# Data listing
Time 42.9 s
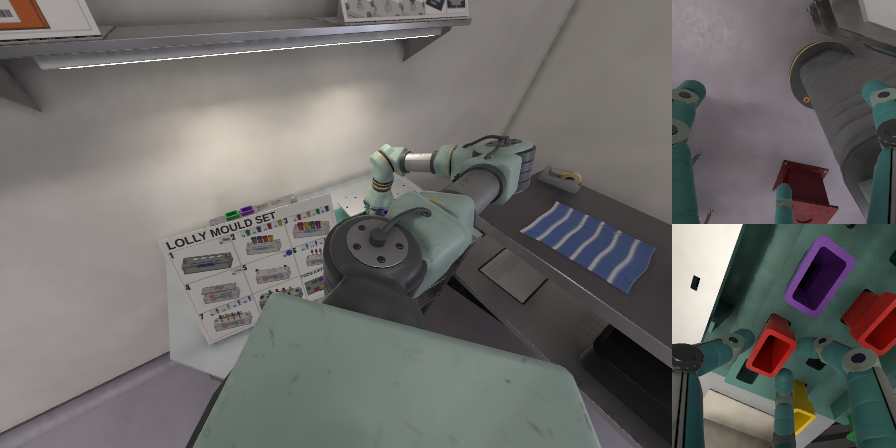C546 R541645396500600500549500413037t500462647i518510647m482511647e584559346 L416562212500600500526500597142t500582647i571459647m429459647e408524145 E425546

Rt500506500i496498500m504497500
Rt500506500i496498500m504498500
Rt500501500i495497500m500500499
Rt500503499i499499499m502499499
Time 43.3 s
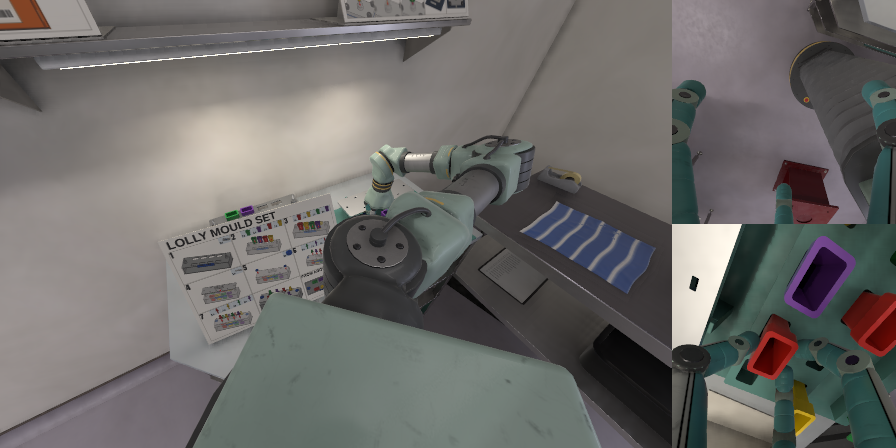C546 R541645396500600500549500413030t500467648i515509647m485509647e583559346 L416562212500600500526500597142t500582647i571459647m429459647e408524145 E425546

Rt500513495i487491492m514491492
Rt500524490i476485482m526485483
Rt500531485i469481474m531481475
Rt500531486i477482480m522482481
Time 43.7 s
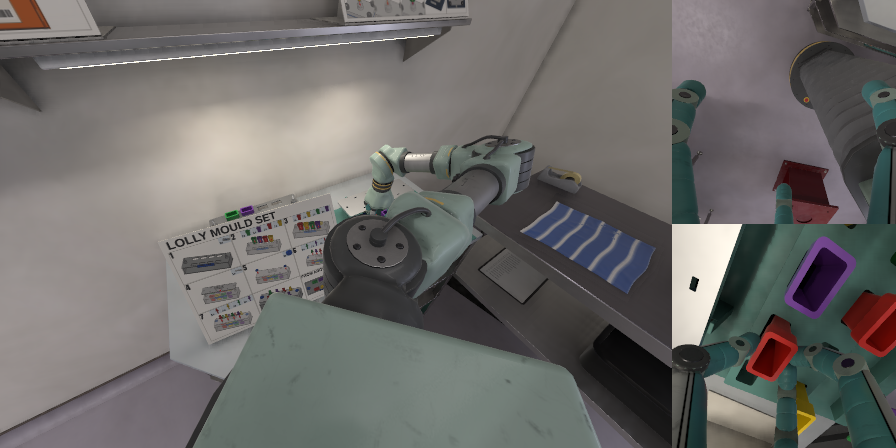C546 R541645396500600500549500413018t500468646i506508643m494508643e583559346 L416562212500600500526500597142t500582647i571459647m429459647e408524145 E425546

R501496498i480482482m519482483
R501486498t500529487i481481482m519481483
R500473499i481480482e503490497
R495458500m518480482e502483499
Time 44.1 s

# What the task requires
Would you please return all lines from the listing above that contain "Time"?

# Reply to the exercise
Time 42.9 s
Time 43.3 s
Time 43.7 s
Time 44.1 s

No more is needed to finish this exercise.